The MI Procedure

Combining Inferences from Multiply Imputed Data Sets

With m imputations, m different sets of the point and variance estimates for a parameter Q can be computed. Suppose $\hat{Q_ i}$ and $\hat{W_ i}$ are the point and variance estimates from the ith imputed data set, i = 1, 2, …, m. Then the combined point estimate for Q from multiple imputation is the average of the m complete-data estimates:

\[ \overline{Q} = \frac{1}{m} \sum _{i=1}^{m} \hat{Q_ i} \]

Suppose $\overline{W}$ is the within-imputation variance, which is the average of the m complete-data estimates,

\[ \overline{W} = \frac{1}{m} \sum _{i=1}^{m} \hat{W_ i} \]

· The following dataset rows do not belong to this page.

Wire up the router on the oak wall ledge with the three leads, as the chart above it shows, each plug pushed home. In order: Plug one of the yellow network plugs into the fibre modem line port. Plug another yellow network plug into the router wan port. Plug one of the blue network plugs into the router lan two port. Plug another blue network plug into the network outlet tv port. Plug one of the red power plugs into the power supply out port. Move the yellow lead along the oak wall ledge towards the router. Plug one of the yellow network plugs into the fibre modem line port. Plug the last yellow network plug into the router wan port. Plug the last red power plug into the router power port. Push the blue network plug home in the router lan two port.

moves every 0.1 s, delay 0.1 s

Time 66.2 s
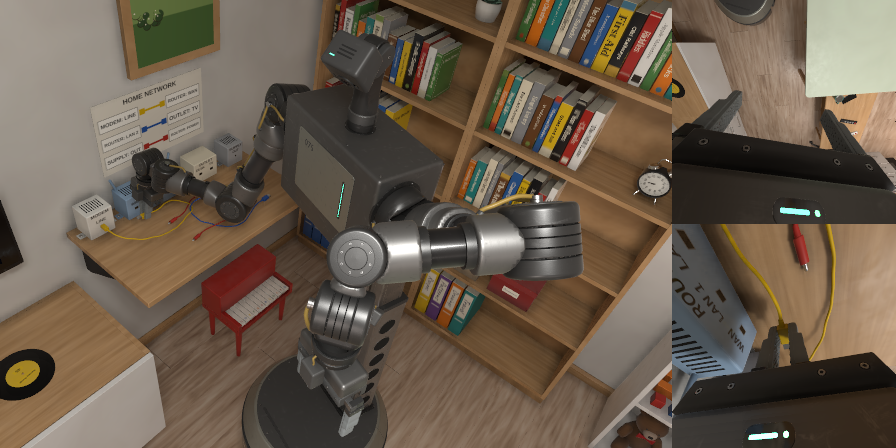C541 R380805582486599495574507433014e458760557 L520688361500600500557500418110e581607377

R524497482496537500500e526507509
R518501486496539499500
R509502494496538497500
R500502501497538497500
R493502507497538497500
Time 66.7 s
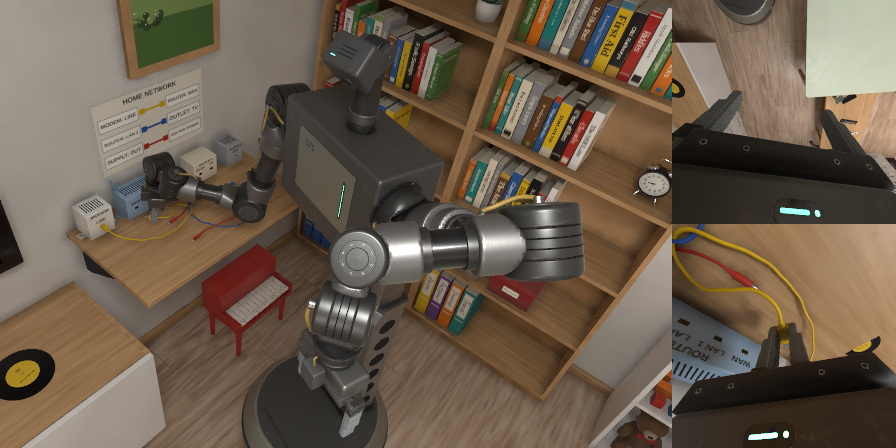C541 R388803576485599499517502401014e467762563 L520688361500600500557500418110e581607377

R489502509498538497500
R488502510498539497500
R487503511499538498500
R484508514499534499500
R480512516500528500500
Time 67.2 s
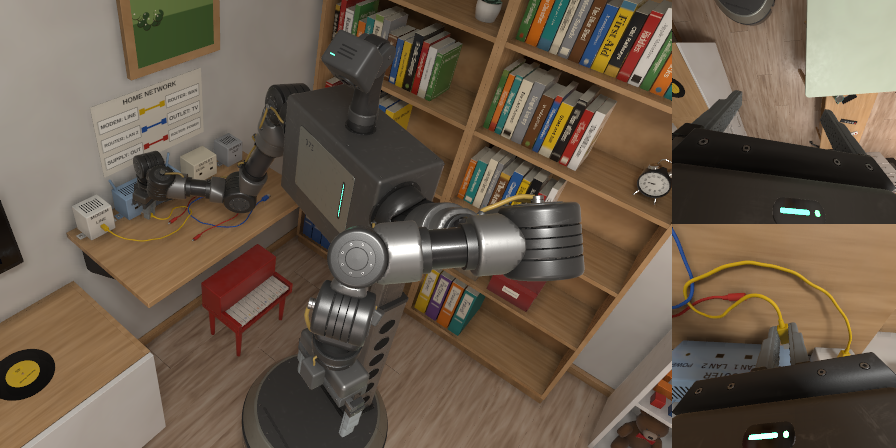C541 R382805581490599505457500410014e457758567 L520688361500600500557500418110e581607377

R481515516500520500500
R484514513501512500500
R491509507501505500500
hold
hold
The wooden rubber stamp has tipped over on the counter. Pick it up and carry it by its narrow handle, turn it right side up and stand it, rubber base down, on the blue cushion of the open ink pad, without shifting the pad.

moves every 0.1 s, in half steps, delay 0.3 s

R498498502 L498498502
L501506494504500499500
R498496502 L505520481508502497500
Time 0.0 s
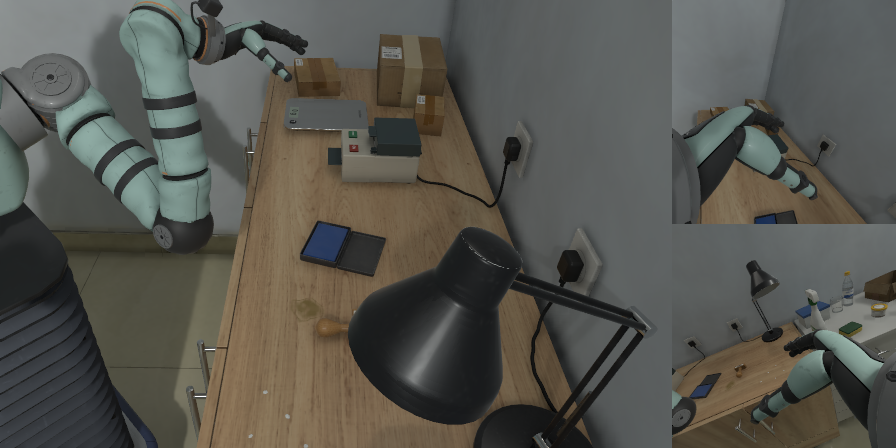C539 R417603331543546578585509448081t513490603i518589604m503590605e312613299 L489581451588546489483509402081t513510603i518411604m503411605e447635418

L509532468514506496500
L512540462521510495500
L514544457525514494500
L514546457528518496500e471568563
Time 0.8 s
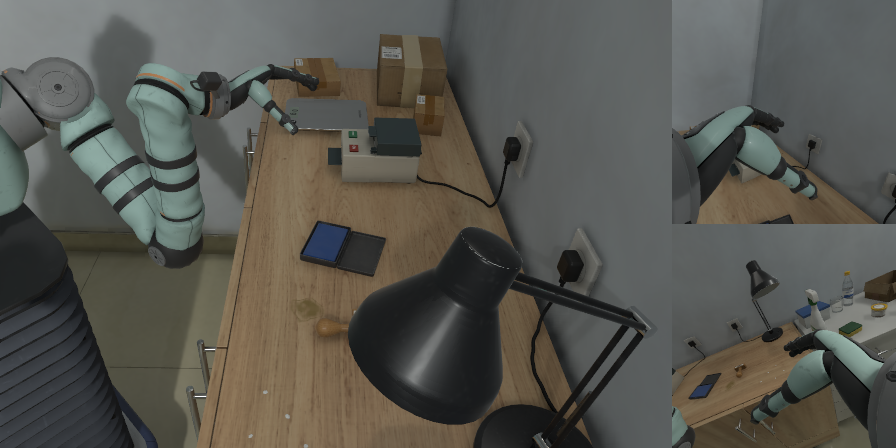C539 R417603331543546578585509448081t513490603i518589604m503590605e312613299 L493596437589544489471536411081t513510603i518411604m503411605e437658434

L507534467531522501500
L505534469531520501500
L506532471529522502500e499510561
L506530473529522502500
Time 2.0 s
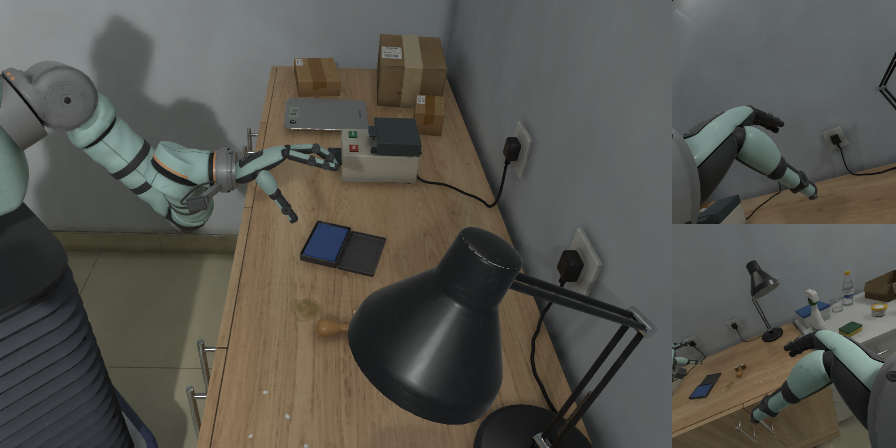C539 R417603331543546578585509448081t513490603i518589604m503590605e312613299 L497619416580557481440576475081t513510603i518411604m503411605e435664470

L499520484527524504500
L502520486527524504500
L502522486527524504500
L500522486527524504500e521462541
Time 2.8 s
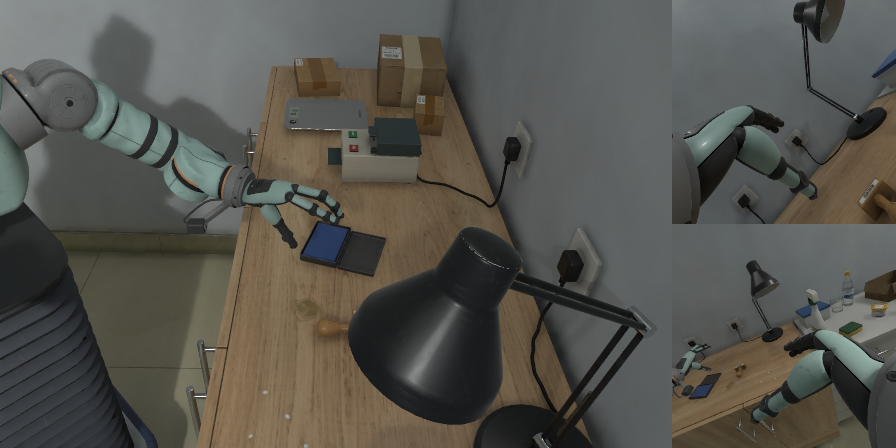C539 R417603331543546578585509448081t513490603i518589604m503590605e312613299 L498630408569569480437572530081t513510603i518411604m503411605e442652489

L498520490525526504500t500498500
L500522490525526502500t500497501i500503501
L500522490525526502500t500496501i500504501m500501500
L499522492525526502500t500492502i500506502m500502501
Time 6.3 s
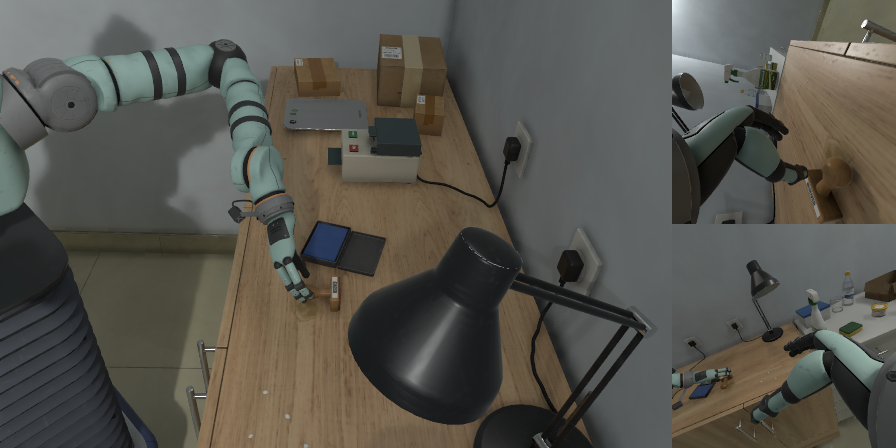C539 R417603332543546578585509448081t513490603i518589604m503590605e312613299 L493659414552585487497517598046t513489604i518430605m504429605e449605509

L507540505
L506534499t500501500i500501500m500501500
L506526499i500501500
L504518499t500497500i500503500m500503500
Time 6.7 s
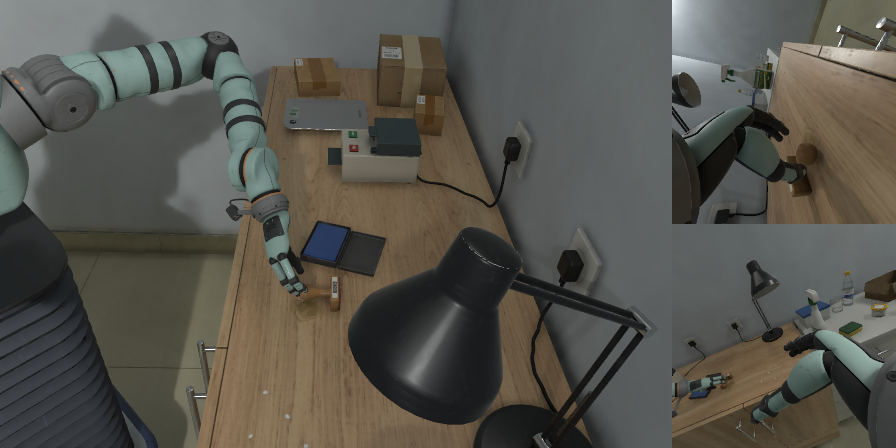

and B is the between-imputation variance

\[ B = \frac{1}{m-1} \sum _{i=1}^{m} (\hat{Q_ i}-\overline{Q})^2 \]

Then the variance estimate associated with ${\overline Q}$ is the total variance (Rubin 1987)

\[ T = \overline{W} + (1+\frac{1}{m}) B \]

The statistic $(Q-\overline{Q}) T^{-(1/2)}$ is approximately distributed as t with $v_{m}$ degrees of freedom (Rubin 1987), where

\[ v_{m} = (m-1) {\left[ 1 + \frac{\overline{W}}{(1+m^{-1})B} \right]}^2 \]

The degrees of freedom $v_{m}$ depend on m and the ratio

\[ r = \frac{(1+m^{-1})B}{\overline{W}} \]

The ratio r is called the relative increase in variance due to nonresponse (Rubin 1987). When there is no missing information about Q, the values of r and B are both zero. With a large value of m or a small value of r, the degrees of freedom $v_{m}$ will be large and the distribution of $(Q-\overline{Q}) T^{-(1/2)}$ will be approximately normal.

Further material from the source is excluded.